Americans could spend nearly $200 billion less next year on cars, clothes, furniture and other consumer products than they would otherwise if automatic tax increases take effect as currently scheduled, the White House warned in a report issued Monday morning.The Senate has already passed legislation that would continue current tax rates for all income below $250,000 and President Obama has said he would sign it, but House Republicans thus far have refused to act. The reason is simple: passing the Senate legislation would decouple the Bush tax cuts for the wealthy favored by the GOP from the middle-class tax cuts favored by Democrats and the president. Decoupling the tax cuts would take away the GOP's ability to hold the middle-class tax cuts hostage, effectively guaranteeing that the tax rate on income above $250,000 would return to Clinton-era levels.

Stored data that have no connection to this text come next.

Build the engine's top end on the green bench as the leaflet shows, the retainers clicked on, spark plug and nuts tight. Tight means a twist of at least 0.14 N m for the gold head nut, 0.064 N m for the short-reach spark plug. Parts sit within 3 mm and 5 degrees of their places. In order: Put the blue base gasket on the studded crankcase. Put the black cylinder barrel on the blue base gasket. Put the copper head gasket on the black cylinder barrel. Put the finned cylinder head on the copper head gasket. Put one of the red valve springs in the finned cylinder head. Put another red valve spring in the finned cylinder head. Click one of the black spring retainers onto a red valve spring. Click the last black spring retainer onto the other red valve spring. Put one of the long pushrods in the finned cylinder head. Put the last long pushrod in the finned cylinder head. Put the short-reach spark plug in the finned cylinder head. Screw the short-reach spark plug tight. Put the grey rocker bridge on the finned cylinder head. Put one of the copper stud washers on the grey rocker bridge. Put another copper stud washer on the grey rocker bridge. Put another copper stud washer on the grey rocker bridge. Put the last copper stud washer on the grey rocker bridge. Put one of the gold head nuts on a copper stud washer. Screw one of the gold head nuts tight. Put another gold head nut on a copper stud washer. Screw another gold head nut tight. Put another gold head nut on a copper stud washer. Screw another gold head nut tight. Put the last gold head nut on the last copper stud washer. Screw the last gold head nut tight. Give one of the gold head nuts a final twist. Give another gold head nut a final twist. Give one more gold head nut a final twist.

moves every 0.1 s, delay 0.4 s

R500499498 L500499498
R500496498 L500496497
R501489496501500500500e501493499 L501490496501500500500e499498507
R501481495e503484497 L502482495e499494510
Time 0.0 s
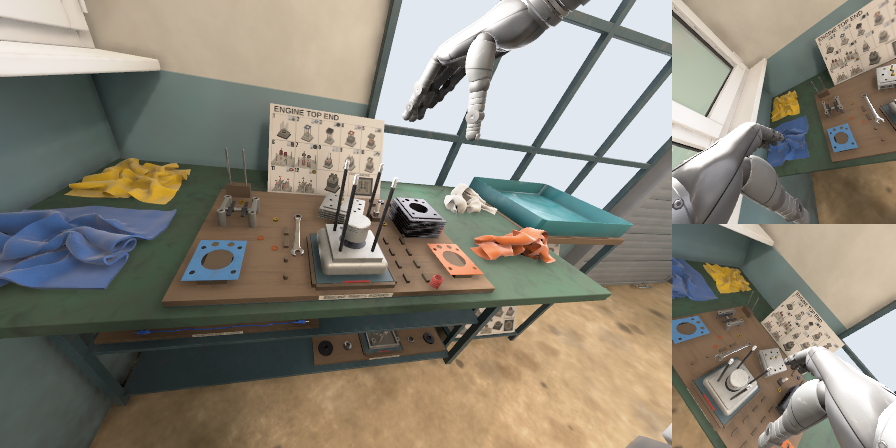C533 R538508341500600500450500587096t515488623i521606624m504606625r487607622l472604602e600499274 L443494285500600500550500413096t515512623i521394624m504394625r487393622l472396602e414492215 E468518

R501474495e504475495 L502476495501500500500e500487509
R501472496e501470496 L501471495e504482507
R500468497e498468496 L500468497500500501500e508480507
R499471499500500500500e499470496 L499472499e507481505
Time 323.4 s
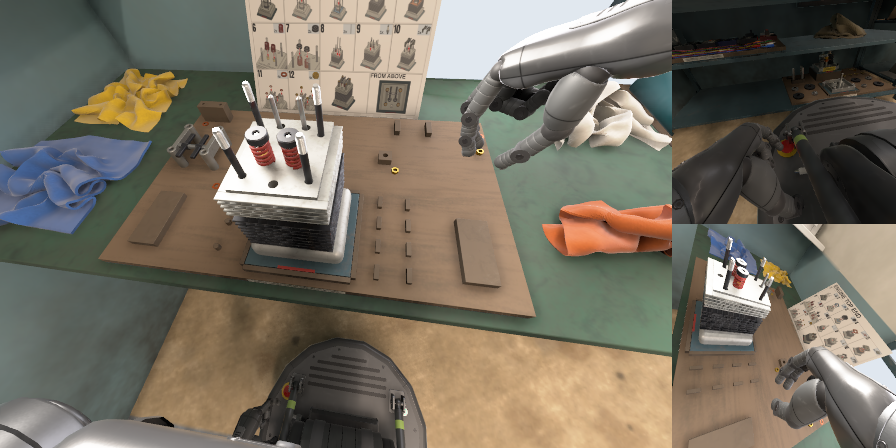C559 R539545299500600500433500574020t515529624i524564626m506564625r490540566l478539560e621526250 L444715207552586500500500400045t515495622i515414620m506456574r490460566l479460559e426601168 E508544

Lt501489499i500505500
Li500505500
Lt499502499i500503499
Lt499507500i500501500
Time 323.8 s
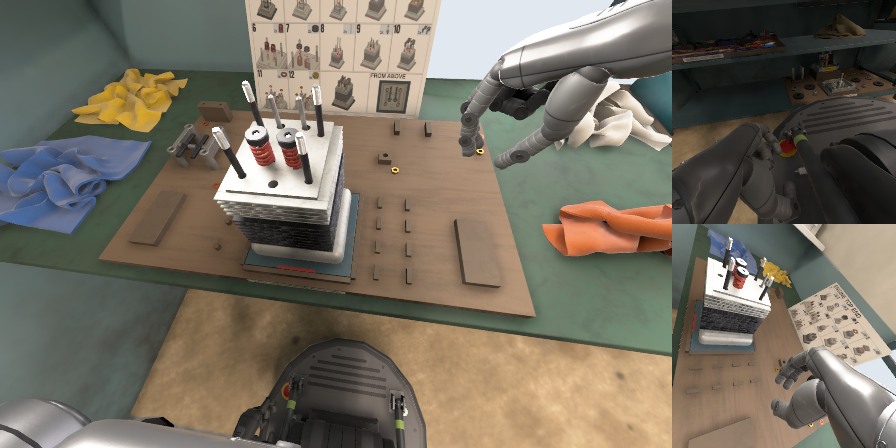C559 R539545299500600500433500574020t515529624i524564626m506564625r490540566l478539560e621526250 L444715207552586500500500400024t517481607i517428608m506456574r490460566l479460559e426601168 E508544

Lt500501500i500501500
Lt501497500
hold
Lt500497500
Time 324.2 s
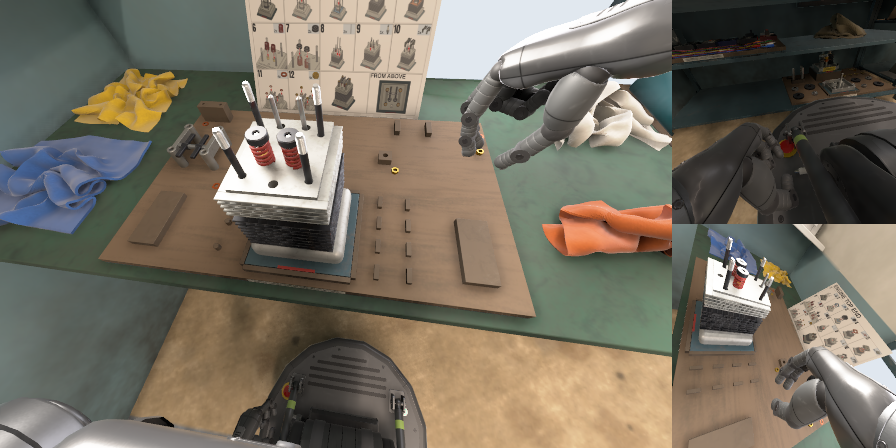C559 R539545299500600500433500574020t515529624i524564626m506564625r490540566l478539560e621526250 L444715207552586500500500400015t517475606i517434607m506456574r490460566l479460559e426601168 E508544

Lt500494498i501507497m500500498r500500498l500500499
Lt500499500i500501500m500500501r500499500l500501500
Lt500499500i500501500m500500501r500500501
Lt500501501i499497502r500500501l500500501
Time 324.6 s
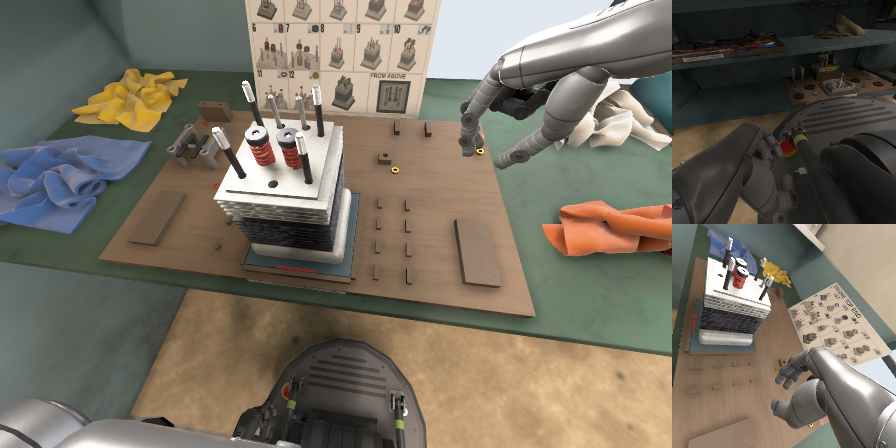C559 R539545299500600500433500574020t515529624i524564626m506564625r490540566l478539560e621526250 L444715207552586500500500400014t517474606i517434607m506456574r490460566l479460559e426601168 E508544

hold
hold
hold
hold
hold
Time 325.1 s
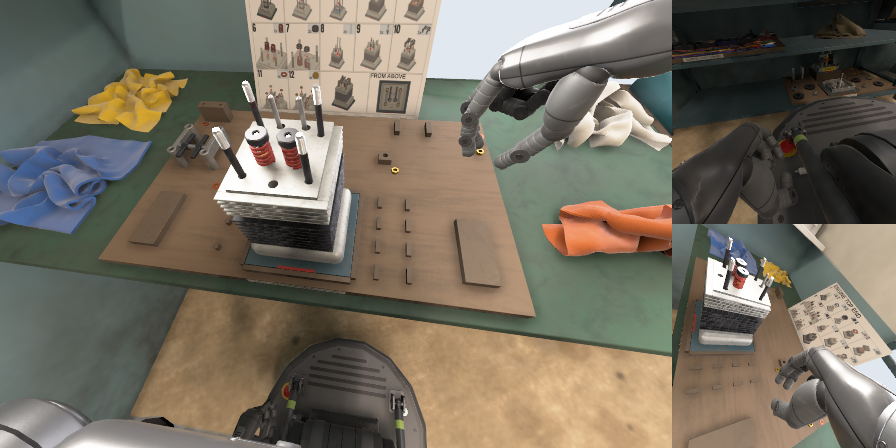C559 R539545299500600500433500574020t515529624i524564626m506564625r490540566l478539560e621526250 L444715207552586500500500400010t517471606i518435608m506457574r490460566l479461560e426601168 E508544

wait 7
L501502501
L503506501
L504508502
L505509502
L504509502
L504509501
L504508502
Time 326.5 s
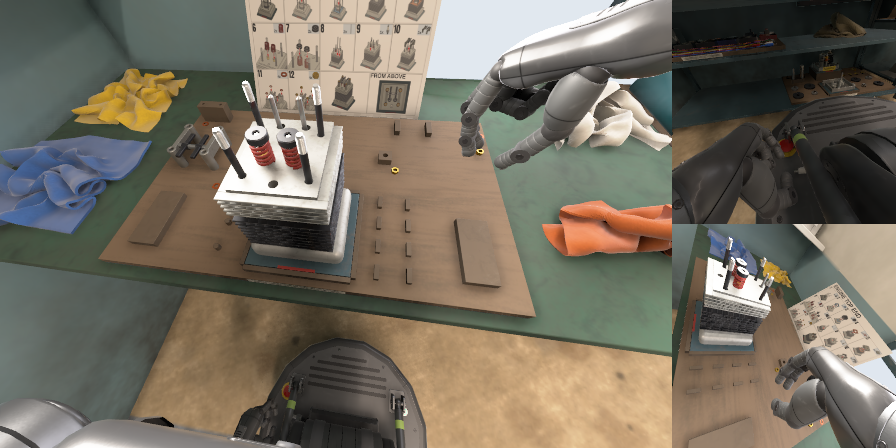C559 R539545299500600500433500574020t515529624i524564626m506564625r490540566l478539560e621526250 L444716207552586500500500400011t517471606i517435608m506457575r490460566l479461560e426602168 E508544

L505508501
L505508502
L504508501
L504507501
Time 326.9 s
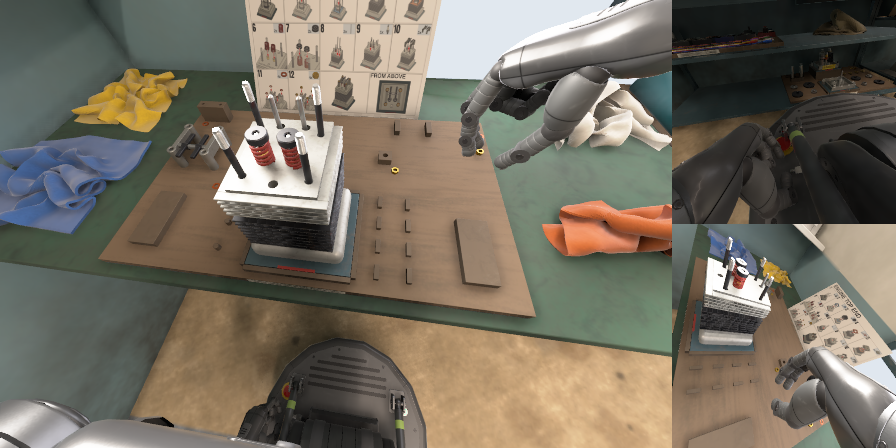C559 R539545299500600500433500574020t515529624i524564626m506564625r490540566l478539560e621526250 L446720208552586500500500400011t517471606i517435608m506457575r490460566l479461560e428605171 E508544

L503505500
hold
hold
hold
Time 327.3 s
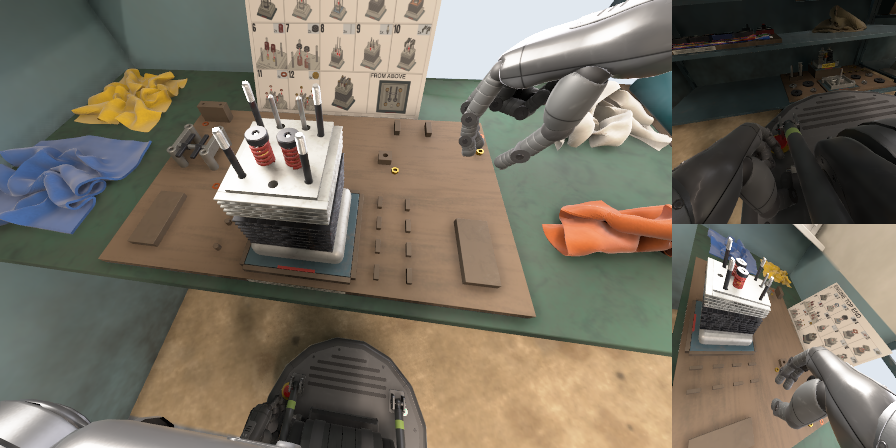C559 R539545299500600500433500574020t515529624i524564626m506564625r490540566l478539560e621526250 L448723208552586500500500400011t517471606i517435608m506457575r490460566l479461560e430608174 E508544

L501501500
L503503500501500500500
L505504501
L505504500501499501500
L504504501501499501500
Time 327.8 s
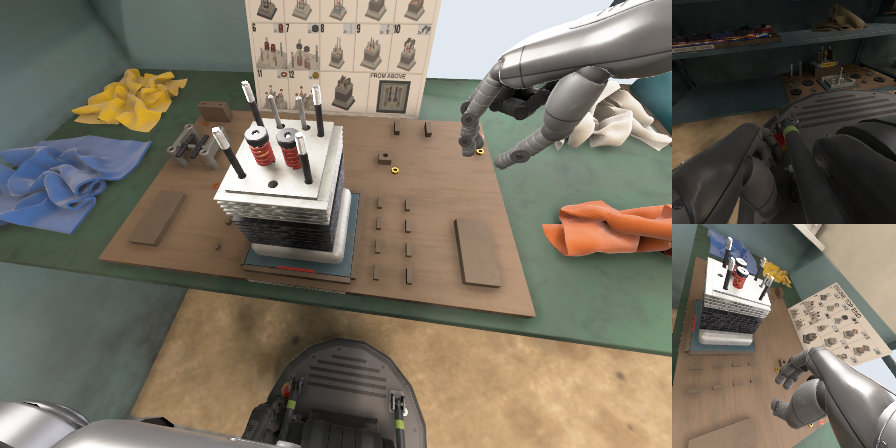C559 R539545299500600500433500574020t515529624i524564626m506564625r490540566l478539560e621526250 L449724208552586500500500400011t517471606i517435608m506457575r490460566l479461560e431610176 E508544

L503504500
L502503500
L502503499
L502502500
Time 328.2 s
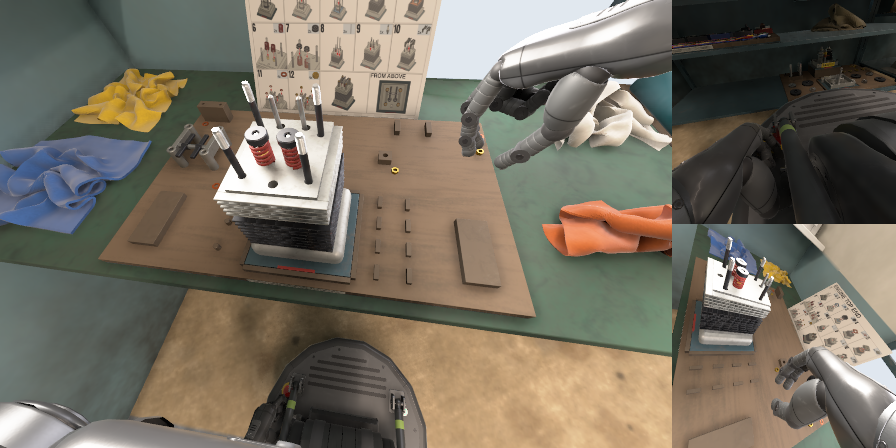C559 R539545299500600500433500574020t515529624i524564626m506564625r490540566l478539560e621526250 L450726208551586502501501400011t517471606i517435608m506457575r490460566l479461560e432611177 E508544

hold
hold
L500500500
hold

Such a crimp on demand would curb the growth of real consumer spending by 1.7 percentage points in 2013 and slow the growth of the overall economy by 1.4 percentage points, according to the report prepared by the President’s Council of Economic Advisers.
The report focused entirely on the impact of Bush-era tax cuts expiring for middle-class taxpayers at the end of the year and a failure to adjust the Alternative Minimum Tax so that it does not suddenly apply to millions of taxpayers who have not paid it in the past. It made no effort to look at the economic impact of deep military and domestic spending cuts also due to take effect in the new year.
Republicans say they supports extending middle-class tax cuts and are willing to raise revenue from higher income taxpayers, but unless and until they end the hostage crisis and agree to decouple the tax cuts, there's no reason to take them seriously.